A Tidbit of Torah – Parshat Vayakel, Shabbat Shekalim 5784

Moses then convoked the whole Israelite community and said to them:

These are the things that the Lord has commanded you to do: … 4 Moses said further to the whole community of Israelites:                      Sh’mot / Exodus 35:1, 4

 

Our Torah portion opens with Moshe gathering all the Israelites together to give them God’s instruction for building the Mishkan, the sacred space at the center of the camp representing God’s presence in their midst and serve as their place of worship. These directives are delayed by several verses as Moshe first reminds the Israelites about the sanctity and essential nature of Shabbat. This unexpected inclusion has sparked much discussion through the centuries and its juxtaposition with the building of the Mishkan resulted in the designation by Cha”zal, our ancient sages, of 39 categories of work prohibited on Shabbat.

Rabbi Yitzchak Meir Alter1 offers an interesting insight into the sequence of these commands. In his commentary on these verses, he suggests that the two disparate laws inform each other with meaning, days filled with purposeful, productive work are an essential prelude to the sanctified restfulness of Shabbat and conversely, the opportunity of Shabbat tranquility allows one to see the rest of the week with proper focus. Both are a reflection of our being created in the divine image, creative partners of God in the physical world, and emulators of God who invested the restfulness of Shabbat with sanctity.  Both are expressions of divine service.

While God declares Creation to be “very good” and blesses the physical world it is only Shabbat that is declared to be “Kadosh – Holy”. The great 20th century Jewish philosopher, Rabbi Abraham Joshua Heschel builds upon this idea in these two passages from his book, “The Sabbath”.

The meaning of the Sabbath is to celebrate time rather than space. Six days a week we live under the tyranny of things of space; on the Sabbath we try to become attuned to holiness in time. It is a day on which we are called upon to share in what is eternal in time, to turn from the results of creation to the mystery of creation; from the world of creation to the creation of the world.

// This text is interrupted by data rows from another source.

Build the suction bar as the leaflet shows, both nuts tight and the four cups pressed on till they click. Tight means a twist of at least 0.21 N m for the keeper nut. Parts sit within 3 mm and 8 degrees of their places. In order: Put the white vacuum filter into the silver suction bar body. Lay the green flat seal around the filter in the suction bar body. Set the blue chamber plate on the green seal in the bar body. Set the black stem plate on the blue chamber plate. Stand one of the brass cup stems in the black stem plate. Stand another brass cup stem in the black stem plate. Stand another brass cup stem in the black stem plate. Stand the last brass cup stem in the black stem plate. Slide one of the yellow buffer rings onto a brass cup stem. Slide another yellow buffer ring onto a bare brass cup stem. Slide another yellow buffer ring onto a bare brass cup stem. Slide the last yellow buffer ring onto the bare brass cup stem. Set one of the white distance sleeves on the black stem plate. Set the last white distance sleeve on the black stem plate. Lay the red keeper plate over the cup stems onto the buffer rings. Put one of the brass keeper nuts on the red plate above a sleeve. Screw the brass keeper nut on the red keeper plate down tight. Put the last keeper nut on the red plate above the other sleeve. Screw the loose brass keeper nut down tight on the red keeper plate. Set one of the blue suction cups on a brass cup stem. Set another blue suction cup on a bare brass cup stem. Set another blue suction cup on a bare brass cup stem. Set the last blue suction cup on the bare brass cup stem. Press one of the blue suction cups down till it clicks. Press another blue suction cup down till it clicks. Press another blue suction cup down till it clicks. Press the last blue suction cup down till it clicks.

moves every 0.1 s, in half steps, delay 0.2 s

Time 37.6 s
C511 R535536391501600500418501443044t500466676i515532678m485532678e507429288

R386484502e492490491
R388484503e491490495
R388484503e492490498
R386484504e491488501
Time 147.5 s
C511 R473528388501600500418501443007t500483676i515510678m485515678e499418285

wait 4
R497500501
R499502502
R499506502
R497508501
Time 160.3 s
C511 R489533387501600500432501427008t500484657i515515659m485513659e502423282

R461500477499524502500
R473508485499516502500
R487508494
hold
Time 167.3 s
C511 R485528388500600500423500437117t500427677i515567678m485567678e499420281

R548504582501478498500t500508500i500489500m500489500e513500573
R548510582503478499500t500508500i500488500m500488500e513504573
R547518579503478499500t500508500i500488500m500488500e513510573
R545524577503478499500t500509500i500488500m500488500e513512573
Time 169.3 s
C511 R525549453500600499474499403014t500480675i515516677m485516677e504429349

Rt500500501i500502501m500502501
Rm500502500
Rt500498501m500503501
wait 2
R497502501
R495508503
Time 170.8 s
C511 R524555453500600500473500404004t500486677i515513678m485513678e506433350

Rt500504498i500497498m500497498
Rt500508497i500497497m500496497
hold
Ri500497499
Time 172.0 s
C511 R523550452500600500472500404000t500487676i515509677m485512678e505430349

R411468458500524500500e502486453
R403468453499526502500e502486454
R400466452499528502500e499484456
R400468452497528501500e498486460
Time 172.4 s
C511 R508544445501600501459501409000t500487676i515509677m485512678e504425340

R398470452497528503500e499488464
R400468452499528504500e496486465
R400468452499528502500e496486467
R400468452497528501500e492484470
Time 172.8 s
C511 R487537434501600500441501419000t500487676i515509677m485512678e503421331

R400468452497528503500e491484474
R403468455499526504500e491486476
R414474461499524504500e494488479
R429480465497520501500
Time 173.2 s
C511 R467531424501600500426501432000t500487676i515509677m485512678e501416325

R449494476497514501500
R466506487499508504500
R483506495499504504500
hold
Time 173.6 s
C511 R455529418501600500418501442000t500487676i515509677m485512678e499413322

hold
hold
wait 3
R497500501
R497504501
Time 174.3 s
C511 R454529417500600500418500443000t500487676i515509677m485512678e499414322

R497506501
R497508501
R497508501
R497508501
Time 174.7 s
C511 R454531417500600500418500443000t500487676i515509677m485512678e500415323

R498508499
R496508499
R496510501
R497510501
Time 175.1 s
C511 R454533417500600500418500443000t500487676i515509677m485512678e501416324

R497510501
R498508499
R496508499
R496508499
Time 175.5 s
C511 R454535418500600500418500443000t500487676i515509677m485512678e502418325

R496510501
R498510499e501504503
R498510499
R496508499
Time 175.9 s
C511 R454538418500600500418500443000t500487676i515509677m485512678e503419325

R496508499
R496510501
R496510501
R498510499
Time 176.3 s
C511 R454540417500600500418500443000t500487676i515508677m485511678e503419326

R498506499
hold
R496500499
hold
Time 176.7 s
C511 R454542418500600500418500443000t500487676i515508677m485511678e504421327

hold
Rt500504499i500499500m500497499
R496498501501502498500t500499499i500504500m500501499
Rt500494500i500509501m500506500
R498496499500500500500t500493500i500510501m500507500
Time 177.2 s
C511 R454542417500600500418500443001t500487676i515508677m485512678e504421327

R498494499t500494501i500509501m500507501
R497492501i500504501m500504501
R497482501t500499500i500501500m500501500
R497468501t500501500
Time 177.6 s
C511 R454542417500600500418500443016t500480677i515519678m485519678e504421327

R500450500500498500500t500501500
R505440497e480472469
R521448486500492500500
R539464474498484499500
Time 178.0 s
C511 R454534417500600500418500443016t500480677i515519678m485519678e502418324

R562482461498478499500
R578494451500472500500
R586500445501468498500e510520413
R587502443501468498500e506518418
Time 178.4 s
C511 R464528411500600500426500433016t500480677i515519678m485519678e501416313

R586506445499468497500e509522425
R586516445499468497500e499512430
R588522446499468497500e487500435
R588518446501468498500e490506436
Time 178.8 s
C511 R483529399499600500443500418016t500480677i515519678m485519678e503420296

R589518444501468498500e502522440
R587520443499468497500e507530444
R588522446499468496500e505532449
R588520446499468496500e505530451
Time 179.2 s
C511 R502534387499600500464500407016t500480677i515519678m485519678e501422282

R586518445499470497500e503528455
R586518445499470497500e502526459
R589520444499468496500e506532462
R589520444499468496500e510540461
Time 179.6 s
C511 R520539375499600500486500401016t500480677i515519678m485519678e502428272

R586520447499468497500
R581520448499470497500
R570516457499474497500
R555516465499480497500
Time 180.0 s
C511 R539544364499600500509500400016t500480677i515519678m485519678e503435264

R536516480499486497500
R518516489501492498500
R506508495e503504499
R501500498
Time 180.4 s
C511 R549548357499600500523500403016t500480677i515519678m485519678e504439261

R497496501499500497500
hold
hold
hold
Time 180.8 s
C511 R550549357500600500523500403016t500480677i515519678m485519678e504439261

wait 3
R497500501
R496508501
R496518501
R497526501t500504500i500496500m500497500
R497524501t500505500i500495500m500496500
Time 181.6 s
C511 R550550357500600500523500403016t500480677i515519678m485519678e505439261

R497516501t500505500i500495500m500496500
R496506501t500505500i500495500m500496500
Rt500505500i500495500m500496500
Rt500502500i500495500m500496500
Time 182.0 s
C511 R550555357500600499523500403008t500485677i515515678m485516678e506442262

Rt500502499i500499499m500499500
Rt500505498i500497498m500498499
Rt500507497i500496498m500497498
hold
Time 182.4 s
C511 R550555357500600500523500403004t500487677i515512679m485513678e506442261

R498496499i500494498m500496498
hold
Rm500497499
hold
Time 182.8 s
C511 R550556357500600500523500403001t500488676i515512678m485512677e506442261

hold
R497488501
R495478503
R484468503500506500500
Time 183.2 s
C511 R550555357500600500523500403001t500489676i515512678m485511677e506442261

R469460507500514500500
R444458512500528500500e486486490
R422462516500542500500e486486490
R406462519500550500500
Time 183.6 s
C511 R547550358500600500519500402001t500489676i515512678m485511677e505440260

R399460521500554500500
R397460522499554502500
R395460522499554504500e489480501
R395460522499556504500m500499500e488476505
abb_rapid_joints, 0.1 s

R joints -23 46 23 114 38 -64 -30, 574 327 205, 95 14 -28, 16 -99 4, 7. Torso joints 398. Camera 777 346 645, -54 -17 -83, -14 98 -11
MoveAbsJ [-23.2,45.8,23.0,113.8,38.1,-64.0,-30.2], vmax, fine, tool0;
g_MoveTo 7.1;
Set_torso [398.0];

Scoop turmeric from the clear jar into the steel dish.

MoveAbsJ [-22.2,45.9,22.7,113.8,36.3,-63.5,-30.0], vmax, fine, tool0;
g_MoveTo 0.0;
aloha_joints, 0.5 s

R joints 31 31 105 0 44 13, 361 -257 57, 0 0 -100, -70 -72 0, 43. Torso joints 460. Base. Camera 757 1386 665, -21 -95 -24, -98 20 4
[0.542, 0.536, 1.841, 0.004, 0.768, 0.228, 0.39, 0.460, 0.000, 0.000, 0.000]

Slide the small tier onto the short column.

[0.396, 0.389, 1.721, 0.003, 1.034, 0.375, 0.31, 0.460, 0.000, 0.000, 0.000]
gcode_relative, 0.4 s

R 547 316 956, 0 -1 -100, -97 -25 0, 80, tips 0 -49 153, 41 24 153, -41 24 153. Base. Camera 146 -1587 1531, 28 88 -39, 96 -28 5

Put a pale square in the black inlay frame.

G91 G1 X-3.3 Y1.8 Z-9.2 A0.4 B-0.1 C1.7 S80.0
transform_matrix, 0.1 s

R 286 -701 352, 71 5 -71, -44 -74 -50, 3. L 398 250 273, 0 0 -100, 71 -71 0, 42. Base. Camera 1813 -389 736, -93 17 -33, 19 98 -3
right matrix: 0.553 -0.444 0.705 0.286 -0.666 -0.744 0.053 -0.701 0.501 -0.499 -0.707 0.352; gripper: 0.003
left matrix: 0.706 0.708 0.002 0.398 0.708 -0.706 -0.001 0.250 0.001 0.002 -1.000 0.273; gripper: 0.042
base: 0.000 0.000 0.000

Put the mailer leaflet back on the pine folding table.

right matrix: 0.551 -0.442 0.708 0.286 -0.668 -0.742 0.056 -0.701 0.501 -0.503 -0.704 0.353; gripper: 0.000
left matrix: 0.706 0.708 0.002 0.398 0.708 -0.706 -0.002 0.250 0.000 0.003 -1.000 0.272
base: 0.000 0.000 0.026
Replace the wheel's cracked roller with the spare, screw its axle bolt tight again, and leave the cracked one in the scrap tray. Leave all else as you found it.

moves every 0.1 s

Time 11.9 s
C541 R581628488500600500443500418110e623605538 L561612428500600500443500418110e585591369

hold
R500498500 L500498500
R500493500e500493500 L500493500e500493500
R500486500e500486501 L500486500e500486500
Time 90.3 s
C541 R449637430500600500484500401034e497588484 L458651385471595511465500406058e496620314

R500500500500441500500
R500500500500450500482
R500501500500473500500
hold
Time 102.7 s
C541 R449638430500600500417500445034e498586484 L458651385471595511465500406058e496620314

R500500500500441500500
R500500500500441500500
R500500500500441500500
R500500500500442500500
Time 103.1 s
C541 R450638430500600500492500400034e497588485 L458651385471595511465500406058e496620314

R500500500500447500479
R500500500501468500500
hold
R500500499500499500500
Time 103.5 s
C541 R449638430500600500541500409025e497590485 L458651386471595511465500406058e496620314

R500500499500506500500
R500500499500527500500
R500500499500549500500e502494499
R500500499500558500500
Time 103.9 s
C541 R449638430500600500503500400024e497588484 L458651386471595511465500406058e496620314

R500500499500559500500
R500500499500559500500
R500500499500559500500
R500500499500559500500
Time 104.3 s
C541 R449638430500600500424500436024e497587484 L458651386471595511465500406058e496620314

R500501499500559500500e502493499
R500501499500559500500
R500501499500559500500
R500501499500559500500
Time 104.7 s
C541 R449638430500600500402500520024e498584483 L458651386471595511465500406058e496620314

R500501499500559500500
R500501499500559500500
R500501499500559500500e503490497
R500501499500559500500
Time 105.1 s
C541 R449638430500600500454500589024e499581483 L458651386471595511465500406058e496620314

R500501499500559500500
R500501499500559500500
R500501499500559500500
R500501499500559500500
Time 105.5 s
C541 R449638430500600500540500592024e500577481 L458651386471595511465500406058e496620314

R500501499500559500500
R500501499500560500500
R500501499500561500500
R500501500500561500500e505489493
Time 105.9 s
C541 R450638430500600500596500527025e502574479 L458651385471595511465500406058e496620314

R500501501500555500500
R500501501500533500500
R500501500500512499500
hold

Jewish ritual may be characterized as the art of significant forms in time, as architecture of time… The Sabbath itself is a sanctuary which we build, a sanctuary in time. It is one thing to race or be driven by the vicissitudes that menace life, and another thing to stand still and to embrace the presence of an eternal moment. The seventh day is the exodus from tension, the liberation of human beings from their own muddiness, the installation of humans as the sovereigns in the world of time.

Shabbat Shalom –

Rabbi David M. Eligberg

1 Rabbi Yitzchak Meir Rotenberg-Alter (1799 – 10 March 1866), was the founding Rebbe of the Ger Hasidic dynasty, in the town of Gora, Poland (“Ger” in Yiddish). Rabbi Alter was also known as The Chiddushei HaRim after his commentaries on the Torah and the Talmud.